HHS Final HIPAA Privacy Rules
http://hhs.gov/ocr/part3.html

Section 164.502(f) - Deceased Individuals

Comment: One commenter asked us to delete our standard for deceased individuals, asserting that the deceased have no constitutional right to privacy and state laws are sufficient to maintain protections for protected health information about deceased individuals.

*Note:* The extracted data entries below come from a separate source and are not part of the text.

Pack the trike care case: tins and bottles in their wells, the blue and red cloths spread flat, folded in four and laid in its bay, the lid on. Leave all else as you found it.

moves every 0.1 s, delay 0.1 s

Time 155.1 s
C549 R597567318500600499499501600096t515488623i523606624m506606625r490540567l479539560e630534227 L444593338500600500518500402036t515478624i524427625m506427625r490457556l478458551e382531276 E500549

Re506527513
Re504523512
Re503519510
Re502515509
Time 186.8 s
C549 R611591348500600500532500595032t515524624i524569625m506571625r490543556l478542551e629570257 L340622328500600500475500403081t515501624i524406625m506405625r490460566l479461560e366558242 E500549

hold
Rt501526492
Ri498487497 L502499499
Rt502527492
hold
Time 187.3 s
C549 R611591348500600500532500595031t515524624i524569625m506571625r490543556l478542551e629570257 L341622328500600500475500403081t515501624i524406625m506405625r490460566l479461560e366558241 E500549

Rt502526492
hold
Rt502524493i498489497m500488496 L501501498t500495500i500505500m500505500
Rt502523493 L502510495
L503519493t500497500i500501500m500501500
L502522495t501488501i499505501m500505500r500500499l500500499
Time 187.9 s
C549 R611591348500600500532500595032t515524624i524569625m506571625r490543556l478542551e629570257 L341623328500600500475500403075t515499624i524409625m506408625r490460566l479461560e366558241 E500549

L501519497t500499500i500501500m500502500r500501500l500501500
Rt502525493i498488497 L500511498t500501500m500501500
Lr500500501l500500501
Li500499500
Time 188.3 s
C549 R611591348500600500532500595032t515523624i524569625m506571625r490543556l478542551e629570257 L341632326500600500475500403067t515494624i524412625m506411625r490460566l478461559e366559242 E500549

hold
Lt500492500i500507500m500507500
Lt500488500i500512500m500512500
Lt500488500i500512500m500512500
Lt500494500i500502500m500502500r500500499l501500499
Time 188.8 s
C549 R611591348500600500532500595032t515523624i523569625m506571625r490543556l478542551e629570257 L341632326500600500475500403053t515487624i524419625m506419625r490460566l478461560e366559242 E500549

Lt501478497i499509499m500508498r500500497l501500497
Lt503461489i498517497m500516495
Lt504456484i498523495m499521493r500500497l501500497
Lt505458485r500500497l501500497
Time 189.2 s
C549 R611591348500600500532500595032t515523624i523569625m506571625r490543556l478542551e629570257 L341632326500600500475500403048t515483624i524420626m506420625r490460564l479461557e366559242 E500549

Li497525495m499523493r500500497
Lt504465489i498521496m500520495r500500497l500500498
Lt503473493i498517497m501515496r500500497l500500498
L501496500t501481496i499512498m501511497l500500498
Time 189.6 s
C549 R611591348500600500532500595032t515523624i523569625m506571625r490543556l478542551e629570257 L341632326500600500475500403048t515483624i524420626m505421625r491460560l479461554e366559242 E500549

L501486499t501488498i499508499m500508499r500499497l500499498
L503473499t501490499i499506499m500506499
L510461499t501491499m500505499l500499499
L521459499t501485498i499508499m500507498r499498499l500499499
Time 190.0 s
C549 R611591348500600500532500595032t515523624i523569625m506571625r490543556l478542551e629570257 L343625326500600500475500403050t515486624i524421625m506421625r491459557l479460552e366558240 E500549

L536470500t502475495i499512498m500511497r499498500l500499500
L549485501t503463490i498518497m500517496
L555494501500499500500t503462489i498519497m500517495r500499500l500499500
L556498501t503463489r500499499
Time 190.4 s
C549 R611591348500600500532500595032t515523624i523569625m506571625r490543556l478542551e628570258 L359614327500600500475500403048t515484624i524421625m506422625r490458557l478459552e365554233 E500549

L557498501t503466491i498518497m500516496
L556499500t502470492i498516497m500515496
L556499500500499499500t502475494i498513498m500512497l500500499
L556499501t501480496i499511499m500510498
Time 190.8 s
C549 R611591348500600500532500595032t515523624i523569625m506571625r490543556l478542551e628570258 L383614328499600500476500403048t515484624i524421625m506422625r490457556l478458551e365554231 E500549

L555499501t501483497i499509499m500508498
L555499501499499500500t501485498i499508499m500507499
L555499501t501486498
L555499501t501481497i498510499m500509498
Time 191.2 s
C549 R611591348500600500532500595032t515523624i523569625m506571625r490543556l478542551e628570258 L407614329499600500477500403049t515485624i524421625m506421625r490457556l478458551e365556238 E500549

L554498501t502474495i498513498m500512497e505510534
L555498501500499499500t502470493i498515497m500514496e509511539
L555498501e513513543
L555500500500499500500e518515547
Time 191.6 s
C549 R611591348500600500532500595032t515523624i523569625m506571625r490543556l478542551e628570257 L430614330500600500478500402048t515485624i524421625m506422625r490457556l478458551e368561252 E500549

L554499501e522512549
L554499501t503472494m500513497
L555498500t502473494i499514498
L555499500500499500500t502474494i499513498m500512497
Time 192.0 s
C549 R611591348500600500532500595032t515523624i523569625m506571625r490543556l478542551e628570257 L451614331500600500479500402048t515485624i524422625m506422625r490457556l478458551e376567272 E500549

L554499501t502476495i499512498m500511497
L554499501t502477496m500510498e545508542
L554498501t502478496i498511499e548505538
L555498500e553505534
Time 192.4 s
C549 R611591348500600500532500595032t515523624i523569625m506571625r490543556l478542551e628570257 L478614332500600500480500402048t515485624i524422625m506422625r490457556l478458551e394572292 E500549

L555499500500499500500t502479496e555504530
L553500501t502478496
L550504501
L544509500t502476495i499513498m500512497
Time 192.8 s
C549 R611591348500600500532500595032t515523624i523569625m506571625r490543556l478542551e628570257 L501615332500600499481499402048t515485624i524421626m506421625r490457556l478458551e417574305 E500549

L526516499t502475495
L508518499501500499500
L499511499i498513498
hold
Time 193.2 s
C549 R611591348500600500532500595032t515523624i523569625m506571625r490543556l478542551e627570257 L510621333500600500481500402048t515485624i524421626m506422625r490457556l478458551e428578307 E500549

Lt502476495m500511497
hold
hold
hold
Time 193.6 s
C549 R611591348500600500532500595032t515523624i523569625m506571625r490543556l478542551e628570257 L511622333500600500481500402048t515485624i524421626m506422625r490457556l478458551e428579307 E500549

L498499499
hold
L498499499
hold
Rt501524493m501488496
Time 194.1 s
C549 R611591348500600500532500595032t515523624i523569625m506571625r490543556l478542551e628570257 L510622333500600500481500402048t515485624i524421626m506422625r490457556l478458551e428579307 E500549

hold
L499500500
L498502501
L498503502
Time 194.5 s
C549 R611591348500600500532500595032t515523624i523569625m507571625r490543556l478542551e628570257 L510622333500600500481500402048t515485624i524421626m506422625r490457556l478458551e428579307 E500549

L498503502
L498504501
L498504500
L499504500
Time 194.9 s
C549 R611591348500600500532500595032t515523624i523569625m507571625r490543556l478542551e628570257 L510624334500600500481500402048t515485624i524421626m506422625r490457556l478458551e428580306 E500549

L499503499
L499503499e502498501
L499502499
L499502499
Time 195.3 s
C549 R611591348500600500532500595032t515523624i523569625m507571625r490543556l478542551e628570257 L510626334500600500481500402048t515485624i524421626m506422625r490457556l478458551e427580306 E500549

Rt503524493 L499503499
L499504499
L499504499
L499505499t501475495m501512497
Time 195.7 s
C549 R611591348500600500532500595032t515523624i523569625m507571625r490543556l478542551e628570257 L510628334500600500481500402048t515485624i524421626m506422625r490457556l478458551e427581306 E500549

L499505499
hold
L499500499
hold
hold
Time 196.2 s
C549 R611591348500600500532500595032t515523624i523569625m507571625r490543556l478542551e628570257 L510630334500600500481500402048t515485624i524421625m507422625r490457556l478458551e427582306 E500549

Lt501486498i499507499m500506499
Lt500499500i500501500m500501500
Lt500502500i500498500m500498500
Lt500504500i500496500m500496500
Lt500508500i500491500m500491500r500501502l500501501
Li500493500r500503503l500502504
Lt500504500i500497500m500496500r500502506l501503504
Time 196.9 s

Response: We understand that traditional privacy law has historically stripped privacy protection on information at the time the subject of the information dies. However, as we pointed out in the preamble to the proposed rule, the dramatic proliferation of electronic-based interchanges and maintenance of information has enabled easier and more ready access to information that once may have been de facto protected for most people because of the difficulty of its collection and aggregation. It is also our understanding that current state laws vary widely with regard to the privacy protection of a deceased individual's individually identifiable health information. Some are less protective than others and may not take into account the implications of disclosure of genetic and hereditary information on living individuals. For these reasons, a regulatory standard is needed here in order to adequately protect the privacy interests of those who are living.

- - hhs.gov web site

If the prescription database is under the management of a "covered entity" (an organization covered by HIPAA), then unauthorized disclosure of P.H.I. (protected health information) is a violation of HIPAA, even after the patient is dead.